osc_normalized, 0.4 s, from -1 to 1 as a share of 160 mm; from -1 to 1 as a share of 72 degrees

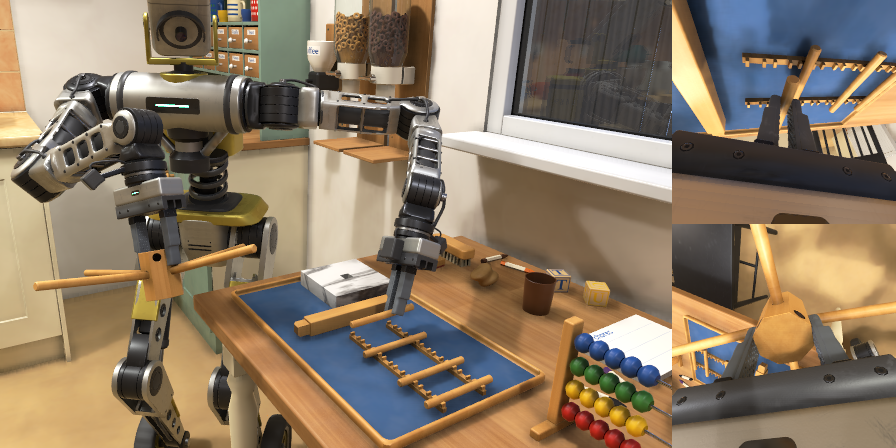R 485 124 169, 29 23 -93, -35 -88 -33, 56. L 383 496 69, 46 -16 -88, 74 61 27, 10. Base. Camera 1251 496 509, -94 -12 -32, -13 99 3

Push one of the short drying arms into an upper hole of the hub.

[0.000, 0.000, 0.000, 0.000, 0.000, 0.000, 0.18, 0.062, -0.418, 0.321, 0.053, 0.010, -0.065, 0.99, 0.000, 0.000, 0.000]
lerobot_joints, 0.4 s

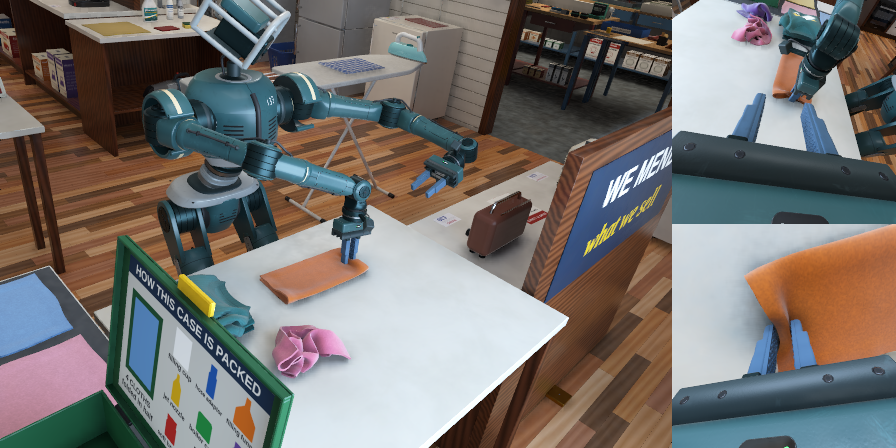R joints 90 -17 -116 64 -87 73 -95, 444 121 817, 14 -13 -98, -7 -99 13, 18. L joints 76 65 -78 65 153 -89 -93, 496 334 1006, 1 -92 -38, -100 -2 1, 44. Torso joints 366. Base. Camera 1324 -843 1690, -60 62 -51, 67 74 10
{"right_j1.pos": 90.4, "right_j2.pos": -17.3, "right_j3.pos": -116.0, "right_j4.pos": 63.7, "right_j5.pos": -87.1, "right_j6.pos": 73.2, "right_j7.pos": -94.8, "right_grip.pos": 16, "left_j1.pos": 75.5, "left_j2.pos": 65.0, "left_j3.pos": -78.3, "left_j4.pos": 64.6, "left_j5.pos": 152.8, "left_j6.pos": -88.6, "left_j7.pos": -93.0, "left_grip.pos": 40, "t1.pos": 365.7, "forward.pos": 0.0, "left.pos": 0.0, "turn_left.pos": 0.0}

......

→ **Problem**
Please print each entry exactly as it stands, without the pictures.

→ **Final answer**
osc_normalized, 0.4 s, from -1 to 1 as a share of 160 mm; from -1 to 1 as a share of 72 degrees

R 485 124 169, 29 23 -93, -35 -88 -33, 56. L 383 496 69, 46 -16 -88, 74 61 27, 10. Base. Camera 1251 496 509, -94 -12 -32, -13 99 3

Push one of the short drying arms into an upper hole of the hub.

[0.000, 0.000, 0.000, 0.000, 0.000, 0.000, 0.18, 0.062, -0.418, 0.321, 0.053, 0.010, -0.065, 0.99, 0.000, 0.000, 0.000]
lerobot_joints, 0.4 s

R joints 90 -17 -116 64 -87 73 -95, 444 121 817, 14 -13 -98, -7 -99 13, 18. L joints 76 65 -78 65 153 -89 -93, 496 334 1006, 1 -92 -38, -100 -2 1, 44. Torso joints 366. Base. Camera 1324 -843 1690, -60 62 -51, 67 74 10
{"right_j1.pos": 90.4, "right_j2.pos": -17.3, "right_j3.pos": -116.0, "right_j4.pos": 63.7, "right_j5.pos": -87.1, "right_j6.pos": 73.2, "right_j7.pos": -94.8, "right_grip.pos": 16, "left_j1.pos": 75.5, "left_j2.pos": 65.0, "left_j3.pos": -78.3, "left_j4.pos": 64.6, "left_j5.pos": 152.8, "left_j6.pos": -88.6, "left_j7.pos": -93.0, "left_grip.pos": 40, "t1.pos": 365.7, "forward.pos": 0.0, "left.pos": 0.0, "turn_left.pos": 0.0}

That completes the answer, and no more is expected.